There are two previous studies about meta-analysis which have estimated the clinical efficacy of DYT being used for treating leukopenia induced by radiotherapy and chemotherapy. The research of Rui Zhang et al. took 8 studies into account and the clinical outcomes only involved the WBC suppression rate (Zhang et al., 2012), while the other research of Zefeng Zhao et al. included 12 studies in total with clinical outcomes of myelosuppression rate, WBC count, and the amount of G-CSF. It may have a negative impact on the reliability of the results for their limited number of literatures. and small sample size enrolled, as well as the low quality of included researches (randomized and quasi-randomized trials were included) and no subgroup analysis according to different treatment methods.

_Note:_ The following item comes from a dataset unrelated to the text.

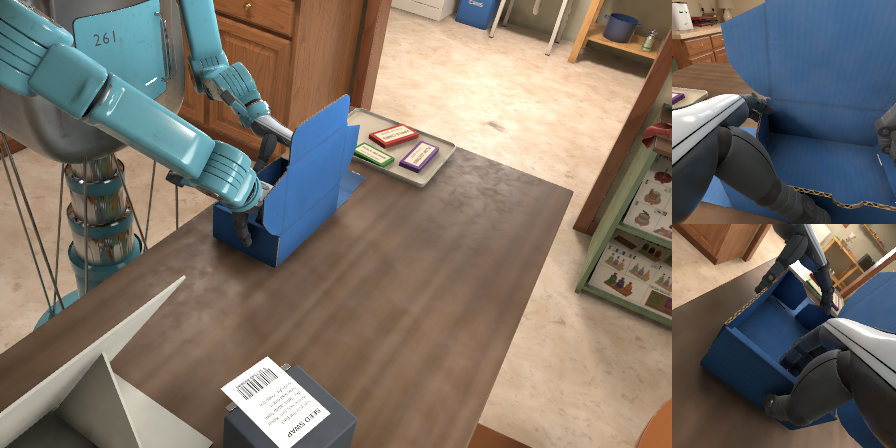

In contrast, a comprehensive retrieval was conducted, and strict criteria of inclusion and exclusion were set in our study. More importantly, we enrolled some recently published research and performed subgroup analysis in order to improve the methodology and strengthen the stability of the results. Also, we performed subgroup analysis according to different treatments of rising white blood cells and performed meta-regression and sensitivity analysis for the clinical outcomes with more considerable heterogeneity to find the source of heterogeneity, while we did not find it. But we discovered that outcomes with significant heterogeneity were obtained for the reason that there were few studies included (CD3+, CD4+, ORR, DCR, etc.). It might reduce heterogeneity test efficiency in meta-analysis. Besides, some clinical outcomes (platelet counts, hemoglobin counts, etc.) could usually be exaggerated statistical variations when evaluated as measurement data due to a larger range of average clinical values. So we speculated that the results of studies which showed the heterogeneity in statistics might be related to the clinical heterogeneity. It meant that different illness degrees (specific white blood cell counts) and other different clinical features (tumor types, pathological stages, etc.) might be one of the sources of heterogeneity in meta-analysis.

4.3 Limitations

Several limitations still exist in our study. First, only 8 of 41 literatures reported specific randomized methods. As the years of publication for some original studies were too early, and many studies did not report the use of allocation concealment and blinding, their quality was not high. However, this study aimed to discuss the effect of the Diyu Shengbai tablet on leukopenia. We chose objective outcomes of clinical laboratories, such as WBC counts and NEUT counts, with little influence from allocation concealment and blinding. Second, although the white blood cell counts of patients at the time of enrollment have been divided into preventive medication and therapeutic medication, there are still some differences in the white blood cell counts among the included studies. Third, the heterogeneity among studies could not be neglected owing to different interventions, drug doses, and therapy time applied to patients with different WBC levels in each trial. In our research, we conducted a subgroup analysis to diminish the heterogeneity to some extent. Finally, as for adverse events, due to the limited follow-up time of included studies and unstandardized reports of some research, no definite conclusions can be drawn about the adverse reactions of DYT.

5 Conclusion

DYT do have positive effect on preventing and treating leukopenia caused by radiotherapy and chemotherapy against malignant tumor. Its efficacy is superior to Leucogen tablets and Batilol tablets, and the application amount of G-CSF can also be diminished while using it. For some clinical outcomes, larger sample size and well-designed randomized controlled trials were still needed to validate our conclusions further. Some of the literatures we screened were published too early, and the average quality and numbers of included literatures were limited.